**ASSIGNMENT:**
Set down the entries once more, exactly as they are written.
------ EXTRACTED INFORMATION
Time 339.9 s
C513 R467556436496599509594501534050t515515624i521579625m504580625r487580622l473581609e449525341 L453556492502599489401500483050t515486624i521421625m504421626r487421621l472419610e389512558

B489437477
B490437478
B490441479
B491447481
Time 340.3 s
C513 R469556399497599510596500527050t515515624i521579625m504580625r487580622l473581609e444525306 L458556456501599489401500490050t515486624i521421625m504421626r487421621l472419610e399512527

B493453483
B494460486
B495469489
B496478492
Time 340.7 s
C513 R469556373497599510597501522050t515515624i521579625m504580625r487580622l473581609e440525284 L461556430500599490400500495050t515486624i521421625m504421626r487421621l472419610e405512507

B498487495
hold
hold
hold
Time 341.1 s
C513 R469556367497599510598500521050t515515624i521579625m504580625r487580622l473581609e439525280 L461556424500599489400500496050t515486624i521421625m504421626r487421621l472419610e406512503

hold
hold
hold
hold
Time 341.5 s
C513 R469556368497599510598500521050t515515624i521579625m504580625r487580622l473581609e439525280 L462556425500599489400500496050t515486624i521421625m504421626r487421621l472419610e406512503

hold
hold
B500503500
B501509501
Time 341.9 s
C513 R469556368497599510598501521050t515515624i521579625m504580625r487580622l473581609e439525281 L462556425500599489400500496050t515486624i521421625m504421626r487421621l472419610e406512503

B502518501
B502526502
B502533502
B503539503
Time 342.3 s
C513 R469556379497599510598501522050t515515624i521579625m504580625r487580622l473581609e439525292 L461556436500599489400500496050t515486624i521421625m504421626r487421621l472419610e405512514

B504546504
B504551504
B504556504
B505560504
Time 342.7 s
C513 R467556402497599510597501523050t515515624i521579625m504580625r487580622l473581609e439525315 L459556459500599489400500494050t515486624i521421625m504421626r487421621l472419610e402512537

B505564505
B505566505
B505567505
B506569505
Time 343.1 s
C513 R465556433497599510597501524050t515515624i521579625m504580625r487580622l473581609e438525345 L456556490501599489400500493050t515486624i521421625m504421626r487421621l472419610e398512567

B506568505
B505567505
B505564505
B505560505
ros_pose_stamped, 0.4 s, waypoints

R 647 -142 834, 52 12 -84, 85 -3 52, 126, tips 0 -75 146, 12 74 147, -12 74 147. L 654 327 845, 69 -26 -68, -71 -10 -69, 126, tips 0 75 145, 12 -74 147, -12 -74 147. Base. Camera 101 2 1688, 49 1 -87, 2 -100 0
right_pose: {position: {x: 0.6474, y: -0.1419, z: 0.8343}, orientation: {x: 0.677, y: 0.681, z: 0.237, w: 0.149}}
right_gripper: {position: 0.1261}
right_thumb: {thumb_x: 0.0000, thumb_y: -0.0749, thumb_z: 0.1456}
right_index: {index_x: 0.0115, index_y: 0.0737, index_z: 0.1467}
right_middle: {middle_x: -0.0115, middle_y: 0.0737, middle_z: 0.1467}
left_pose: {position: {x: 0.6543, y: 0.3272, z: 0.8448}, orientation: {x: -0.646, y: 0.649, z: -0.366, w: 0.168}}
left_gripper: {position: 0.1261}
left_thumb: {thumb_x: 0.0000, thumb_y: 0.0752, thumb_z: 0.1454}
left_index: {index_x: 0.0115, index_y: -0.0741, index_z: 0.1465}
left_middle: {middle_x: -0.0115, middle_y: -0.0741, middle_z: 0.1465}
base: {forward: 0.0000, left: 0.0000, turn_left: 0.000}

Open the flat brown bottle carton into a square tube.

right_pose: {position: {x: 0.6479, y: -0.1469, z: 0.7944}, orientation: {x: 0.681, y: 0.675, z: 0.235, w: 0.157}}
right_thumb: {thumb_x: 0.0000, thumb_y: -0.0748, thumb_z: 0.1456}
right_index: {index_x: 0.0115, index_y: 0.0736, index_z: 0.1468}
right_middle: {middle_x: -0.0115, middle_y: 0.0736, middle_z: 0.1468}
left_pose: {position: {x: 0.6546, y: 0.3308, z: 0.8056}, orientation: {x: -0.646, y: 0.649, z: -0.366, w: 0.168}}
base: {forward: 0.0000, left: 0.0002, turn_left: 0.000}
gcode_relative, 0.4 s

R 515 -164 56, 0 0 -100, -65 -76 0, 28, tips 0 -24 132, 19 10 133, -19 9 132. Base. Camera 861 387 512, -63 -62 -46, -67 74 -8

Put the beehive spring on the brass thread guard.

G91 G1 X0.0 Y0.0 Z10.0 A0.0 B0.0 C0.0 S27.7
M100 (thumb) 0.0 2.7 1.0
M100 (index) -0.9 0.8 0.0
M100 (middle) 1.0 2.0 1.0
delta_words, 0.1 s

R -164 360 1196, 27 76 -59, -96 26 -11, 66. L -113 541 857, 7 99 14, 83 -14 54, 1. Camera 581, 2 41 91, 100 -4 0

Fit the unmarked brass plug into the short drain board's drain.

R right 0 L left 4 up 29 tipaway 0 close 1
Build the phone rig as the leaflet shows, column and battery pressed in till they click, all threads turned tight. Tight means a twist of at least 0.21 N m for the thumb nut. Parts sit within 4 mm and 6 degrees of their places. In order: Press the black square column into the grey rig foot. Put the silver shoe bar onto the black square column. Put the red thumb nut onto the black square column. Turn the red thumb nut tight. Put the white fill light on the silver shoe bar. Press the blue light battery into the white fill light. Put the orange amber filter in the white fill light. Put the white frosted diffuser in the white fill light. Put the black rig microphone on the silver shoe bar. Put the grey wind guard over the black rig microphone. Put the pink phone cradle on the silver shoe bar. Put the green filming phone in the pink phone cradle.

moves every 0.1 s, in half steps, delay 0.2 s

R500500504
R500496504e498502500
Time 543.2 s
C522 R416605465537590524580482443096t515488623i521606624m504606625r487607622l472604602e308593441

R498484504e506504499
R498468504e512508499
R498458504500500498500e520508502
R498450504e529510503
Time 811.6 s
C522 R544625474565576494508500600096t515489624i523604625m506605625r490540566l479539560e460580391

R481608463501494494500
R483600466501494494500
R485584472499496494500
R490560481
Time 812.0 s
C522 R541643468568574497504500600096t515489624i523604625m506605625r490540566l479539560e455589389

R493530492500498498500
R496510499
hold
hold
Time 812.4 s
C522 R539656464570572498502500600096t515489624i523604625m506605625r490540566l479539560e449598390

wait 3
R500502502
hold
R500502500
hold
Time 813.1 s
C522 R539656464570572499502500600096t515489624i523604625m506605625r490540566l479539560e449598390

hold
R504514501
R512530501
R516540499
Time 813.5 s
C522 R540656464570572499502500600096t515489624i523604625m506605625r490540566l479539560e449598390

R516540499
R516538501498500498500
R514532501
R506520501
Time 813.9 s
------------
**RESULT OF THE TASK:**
Time 339.9 s
C513 R467556436496599509594501534050t515515624i521579625m504580625r487580622l473581609e449525341 L453556492502599489401500483050t515486624i521421625m504421626r487421621l472419610e389512558

B489437477
B490437478
B490441479
B491447481
Time 340.3 s
C513 R469556399497599510596500527050t515515624i521579625m504580625r487580622l473581609e444525306 L458556456501599489401500490050t515486624i521421625m504421626r487421621l472419610e399512527

B493453483
B494460486
B495469489
B496478492
Time 340.7 s
C513 R469556373497599510597501522050t515515624i521579625m504580625r487580622l473581609e440525284 L461556430500599490400500495050t515486624i521421625m504421626r487421621l472419610e405512507

B498487495
hold
hold
hold
Time 341.1 s
C513 R469556367497599510598500521050t515515624i521579625m504580625r487580622l473581609e439525280 L461556424500599489400500496050t515486624i521421625m504421626r487421621l472419610e406512503

hold
hold
hold
hold
Time 341.5 s
C513 R469556368497599510598500521050t515515624i521579625m504580625r487580622l473581609e439525280 L462556425500599489400500496050t515486624i521421625m504421626r487421621l472419610e406512503

hold
hold
B500503500
B501509501
Time 341.9 s
C513 R469556368497599510598501521050t515515624i521579625m504580625r487580622l473581609e439525281 L462556425500599489400500496050t515486624i521421625m504421626r487421621l472419610e406512503

B502518501
B502526502
B502533502
B503539503
Time 342.3 s
C513 R469556379497599510598501522050t515515624i521579625m504580625r487580622l473581609e439525292 L461556436500599489400500496050t515486624i521421625m504421626r487421621l472419610e405512514

B504546504
B504551504
B504556504
B505560504
Time 342.7 s
C513 R467556402497599510597501523050t515515624i521579625m504580625r487580622l473581609e439525315 L459556459500599489400500494050t515486624i521421625m504421626r487421621l472419610e402512537

B505564505
B505566505
B505567505
B506569505
Time 343.1 s
C513 R465556433497599510597501524050t515515624i521579625m504580625r487580622l473581609e438525345 L456556490501599489400500493050t515486624i521421625m504421626r487421621l472419610e398512567

B506568505
B505567505
B505564505
B505560505
ros_pose_stamped, 0.4 s, waypoints

R 647 -142 834, 52 12 -84, 85 -3 52, 126, tips 0 -75 146, 12 74 147, -12 74 147. L 654 327 845, 69 -26 -68, -71 -10 -69, 126, tips 0 75 145, 12 -74 147, -12 -74 147. Base. Camera 101 2 1688, 49 1 -87, 2 -100 0
right_pose: {position: {x: 0.6474, y: -0.1419, z: 0.8343}, orientation: {x: 0.677, y: 0.681, z: 0.237, w: 0.149}}
right_gripper: {position: 0.1261}
right_thumb: {thumb_x: 0.0000, thumb_y: -0.0749, thumb_z: 0.1456}
right_index: {index_x: 0.0115, index_y: 0.0737, index_z: 0.1467}
right_middle: {middle_x: -0.0115, middle_y: 0.0737, middle_z: 0.1467}
left_pose: {position: {x: 0.6543, y: 0.3272, z: 0.8448}, orientation: {x: -0.646, y: 0.649, z: -0.366, w: 0.168}}
left_gripper: {position: 0.1261}
left_thumb: {thumb_x: 0.0000, thumb_y: 0.0752, thumb_z: 0.1454}
left_index: {index_x: 0.0115, index_y: -0.0741, index_z: 0.1465}
left_middle: {middle_x: -0.0115, middle_y: -0.0741, middle_z: 0.1465}
base: {forward: 0.0000, left: 0.0000, turn_left: 0.000}

Open the flat brown bottle carton into a square tube.

right_pose: {position: {x: 0.6479, y: -0.1469, z: 0.7944}, orientation: {x: 0.681, y: 0.675, z: 0.235, w: 0.157}}
right_thumb: {thumb_x: 0.0000, thumb_y: -0.0748, thumb_z: 0.1456}
right_index: {index_x: 0.0115, index_y: 0.0736, index_z: 0.1468}
right_middle: {middle_x: -0.0115, middle_y: 0.0736, middle_z: 0.1468}
left_pose: {position: {x: 0.6546, y: 0.3308, z: 0.8056}, orientation: {x: -0.646, y: 0.649, z: -0.366, w: 0.168}}
base: {forward: 0.0000, left: 0.0002, turn_left: 0.000}
gcode_relative, 0.4 s

R 515 -164 56, 0 0 -100, -65 -76 0, 28, tips 0 -24 132, 19 10 133, -19 9 132. Base. Camera 861 387 512, -63 -62 -46, -67 74 -8

Put the beehive spring on the brass thread guard.

G91 G1 X0.0 Y0.0 Z10.0 A0.0 B0.0 C0.0 S27.7
M100 (thumb) 0.0 2.7 1.0
M100 (index) -0.9 0.8 0.0
M100 (middle) 1.0 2.0 1.0
delta_words, 0.1 s

R -164 360 1196, 27 76 -59, -96 26 -11, 66. L -113 541 857, 7 99 14, 83 -14 54, 1. Camera 581, 2 41 91, 100 -4 0

Fit the unmarked brass plug into the short drain board's drain.

R right 0 L left 4 up 29 tipaway 0 close 1
Build the phone rig as the leaflet shows, column and battery pressed in till they click, all threads turned tight. Tight means a twist of at least 0.21 N m for the thumb nut. Parts sit within 4 mm and 6 degrees of their places. In order: Press the black square column into the grey rig foot. Put the silver shoe bar onto the black square column. Put the red thumb nut onto the black square column. Turn the red thumb nut tight. Put the white fill light on the silver shoe bar. Press the blue light battery into the white fill light. Put the orange amber filter in the white fill light. Put the white frosted diffuser in the white fill light. Put the black rig microphone on the silver shoe bar. Put the grey wind guard over the black rig microphone. Put the pink phone cradle on the silver shoe bar. Put the green filming phone in the pink phone cradle.

moves every 0.1 s, in half steps, delay 0.2 s

R500500504
R500496504e498502500
Time 543.2 s
C522 R416605465537590524580482443096t515488623i521606624m504606625r487607622l472604602e308593441

R498484504e506504499
R498468504e512508499
R498458504500500498500e520508502
R498450504e529510503
Time 811.6 s
C522 R544625474565576494508500600096t515489624i523604625m506605625r490540566l479539560e460580391

R481608463501494494500
R483600466501494494500
R485584472499496494500
R490560481
Time 812.0 s
C522 R541643468568574497504500600096t515489624i523604625m506605625r490540566l479539560e455589389

R493530492500498498500
R496510499
hold
hold
Time 812.4 s
C522 R539656464570572498502500600096t515489624i523604625m506605625r490540566l479539560e449598390

wait 3
R500502502
hold
R500502500
hold
Time 813.1 s
C522 R539656464570572499502500600096t515489624i523604625m506605625r490540566l479539560e449598390

hold
R504514501
R512530501
R516540499
Time 813.5 s
C522 R540656464570572499502500600096t515489624i523604625m506605625r490540566l479539560e449598390

R516540499
R516538501498500498500
R514532501
R506520501
Time 813.9 s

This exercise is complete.